Had a Nokia N95 too- I liked that one- should have kept it.
I had been using various LG flip phones. The last one had dual displays but I can't remember the model number. Who can forget T9 for texting? I then moved onto an LG Voyager and then to a Palm Centro and eventually to my first Android phone an HTC droid incredible. Those were the days.
How can you guys do a History In Review on smartphones without mentioning the likes of the HTC Touch (Elf) which was the first touch screen smartphone and was released in June 2007 as well as the HTC XDA which spawned an entire development community. HTC had an early track record:
First Windows PDA (1998)
First Windows Phone (June 2002)
First 3G CDMA EVDO smartphone (October 2005)
First gesture-based smartphone (June 2007)
First Google (GOOG) Android smartphone (October 2008)
First 4G WiMax smartphone (November 2008)
HTC was one of the first companies that Apple sued over so called patent infringement, never mind the the patents where predated by actual real-world products.

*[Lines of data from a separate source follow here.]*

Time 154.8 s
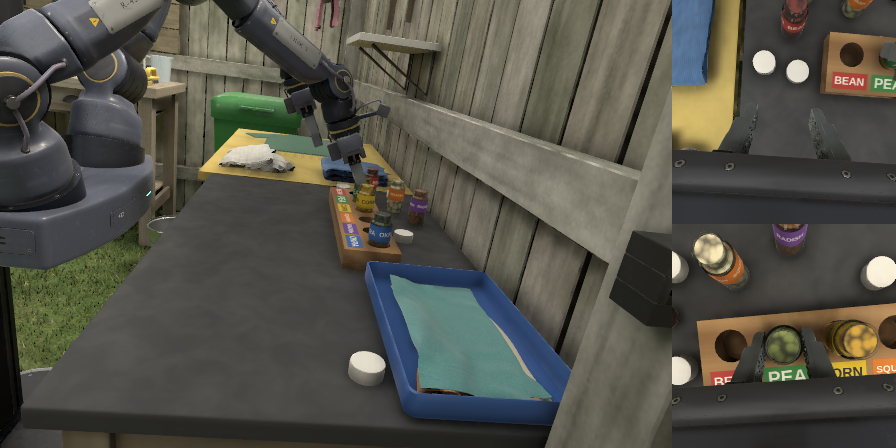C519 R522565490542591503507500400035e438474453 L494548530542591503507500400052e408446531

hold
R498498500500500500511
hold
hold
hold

in 2001 for work got a very cheap Nokia 3110
basic boring and bombproof..
used daily at work for 15yrs changed the battery twice still works today..
for personal use in 2006 got a tiny Nokia 6103 clamshell which I thought was so cool.. like something out of Star Trek..! with FM radio, Bluetooth, Camera and 4mb of storage !!

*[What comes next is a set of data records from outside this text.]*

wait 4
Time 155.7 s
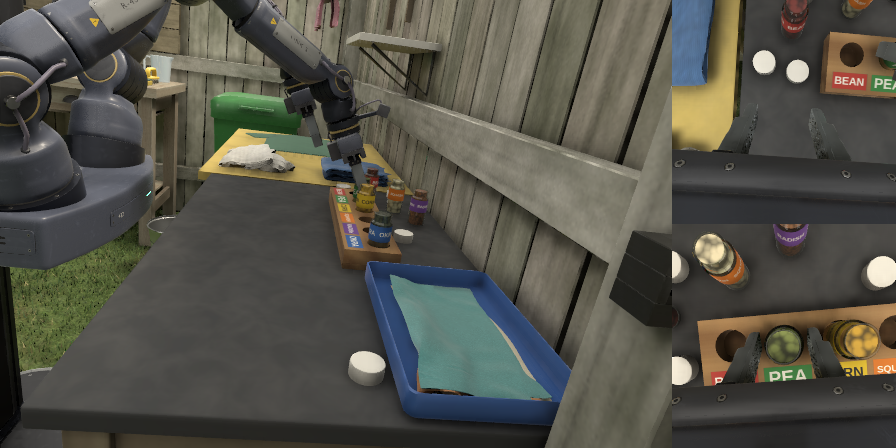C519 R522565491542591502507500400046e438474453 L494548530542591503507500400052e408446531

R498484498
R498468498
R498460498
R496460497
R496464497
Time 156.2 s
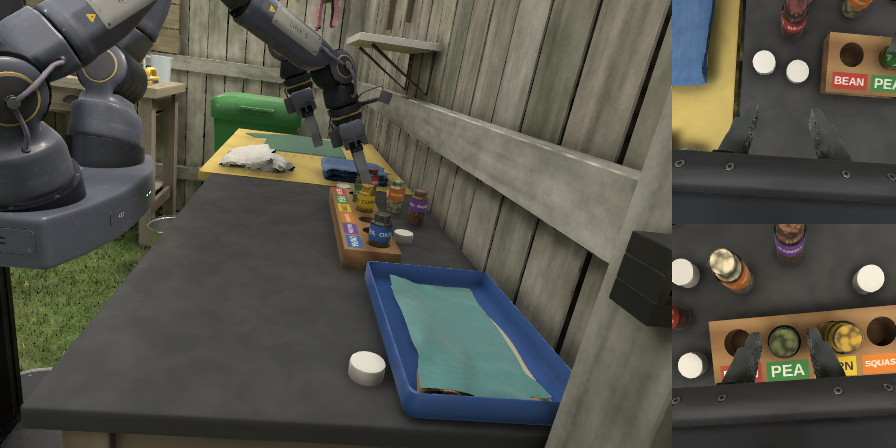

used daily for 10yrs changed battery once..still working..
both were very cheap, simple and amazingly durable..
I think I had the Nokia N95 I would still be using it is parts had not run out. Loved that phone still have in a drawer somewhere now I will have to dig it out for some nostalgia, liked playing Zuma on it.
I do not remember the exact model number, but it was whatever nearly indestructible Nokia phone that I had at the time.

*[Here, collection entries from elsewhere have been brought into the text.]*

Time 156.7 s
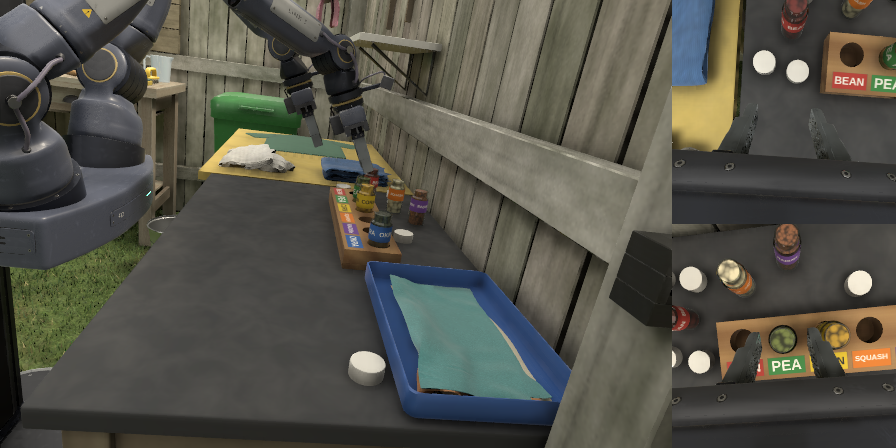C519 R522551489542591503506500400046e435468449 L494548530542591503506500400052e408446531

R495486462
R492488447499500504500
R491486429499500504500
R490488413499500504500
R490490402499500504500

Nice flashback. I haven't seen most of these early devices.
Personally, I resisted having a mobile dog-leash early in the decade when a corporate employer offered a Blackberry. Send me an email and I guarantee I'll read it, think it over very carefully as you pay me to do, and then write back, I said. Got a basic Nokia candy-bar in 2007 for car emergencies and family SMS, but didn't tell the boss about it. Reading press on the early iPhones, they looked mainly like pricey iPods with pricey telco contracts attached.
In 2013, using SMS a lot, the QWERTY keyboard was the "killer app" that moved me to a toe-in-the-water $49 LG smartphone with Android G, and I was seriously won over by all the things that phone could do.